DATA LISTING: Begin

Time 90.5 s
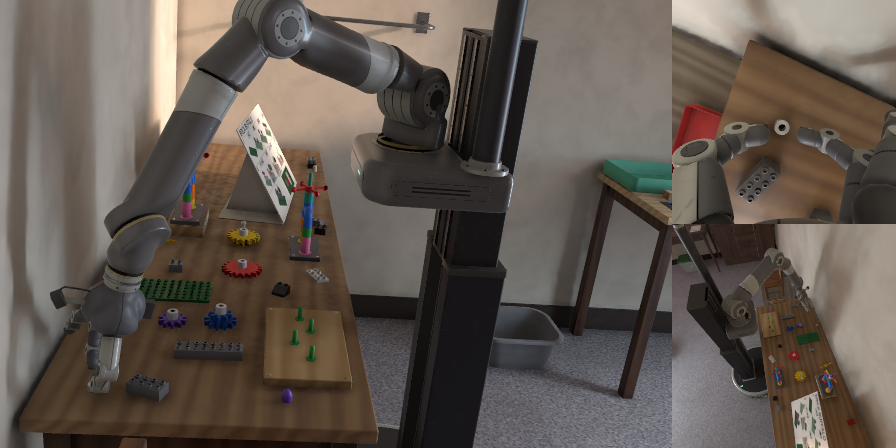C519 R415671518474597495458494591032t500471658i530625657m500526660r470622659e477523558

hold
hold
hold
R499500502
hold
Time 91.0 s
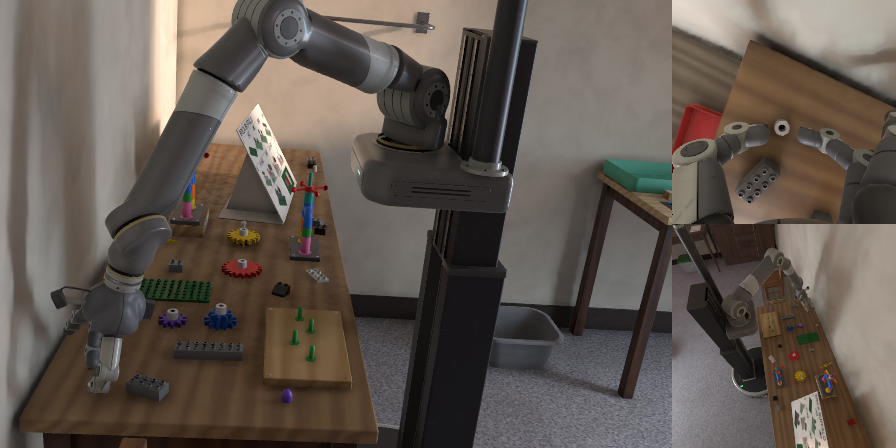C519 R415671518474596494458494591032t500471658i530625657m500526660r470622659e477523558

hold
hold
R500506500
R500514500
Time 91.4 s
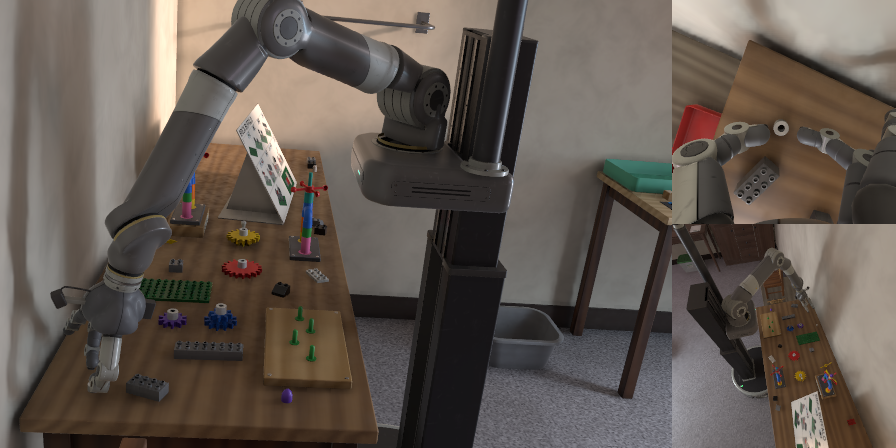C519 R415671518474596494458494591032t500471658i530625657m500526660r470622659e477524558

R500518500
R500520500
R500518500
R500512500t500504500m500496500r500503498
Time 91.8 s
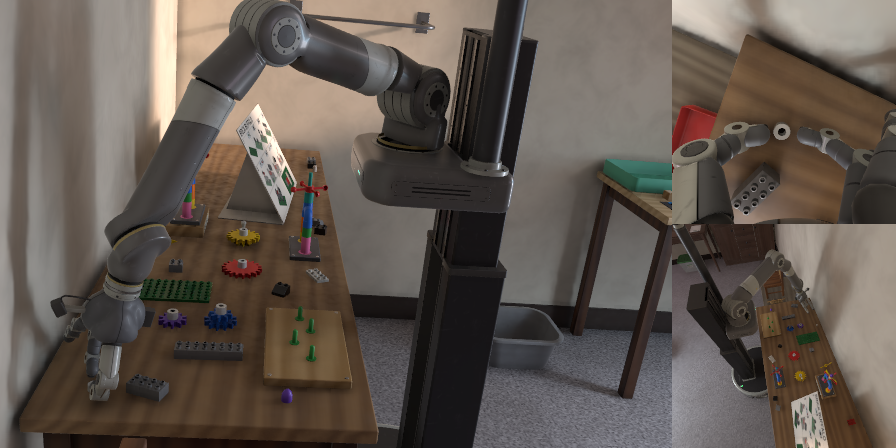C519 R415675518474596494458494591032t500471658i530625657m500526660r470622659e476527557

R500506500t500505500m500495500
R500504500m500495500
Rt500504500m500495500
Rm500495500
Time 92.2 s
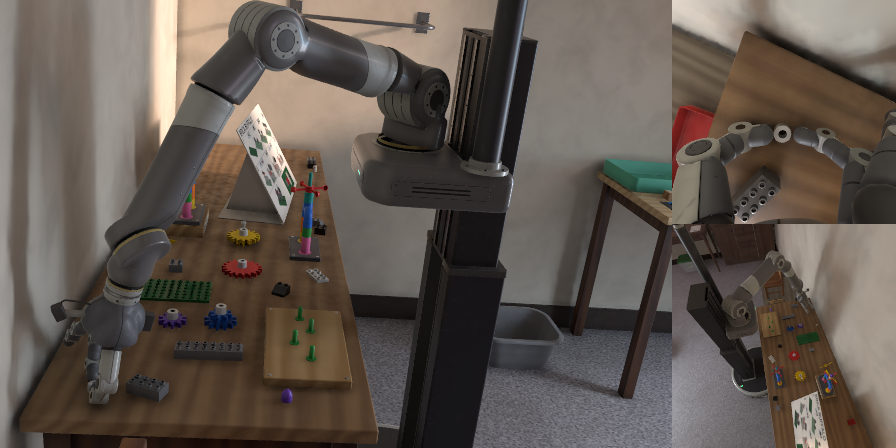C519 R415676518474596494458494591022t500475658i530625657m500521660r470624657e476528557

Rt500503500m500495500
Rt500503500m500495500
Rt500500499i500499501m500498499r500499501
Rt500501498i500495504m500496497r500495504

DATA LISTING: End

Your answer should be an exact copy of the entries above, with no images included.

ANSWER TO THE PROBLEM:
Time 90.5 s
C519 R415671518474597495458494591032t500471658i530625657m500526660r470622659e477523558

hold
hold
hold
R499500502
hold
Time 91.0 s
C519 R415671518474596494458494591032t500471658i530625657m500526660r470622659e477523558

hold
hold
R500506500
R500514500
Time 91.4 s
C519 R415671518474596494458494591032t500471658i530625657m500526660r470622659e477524558

R500518500
R500520500
R500518500
R500512500t500504500m500496500r500503498
Time 91.8 s
C519 R415675518474596494458494591032t500471658i530625657m500526660r470622659e476527557

R500506500t500505500m500495500
R500504500m500495500
Rt500504500m500495500
Rm500495500
Time 92.2 s
C519 R415676518474596494458494591022t500475658i530625657m500521660r470624657e476528557

Rt500503500m500495500
Rt500503500m500495500
Rt500500499i500499501m500498499r500499501
Rt500501498i500495504m500496497r500495504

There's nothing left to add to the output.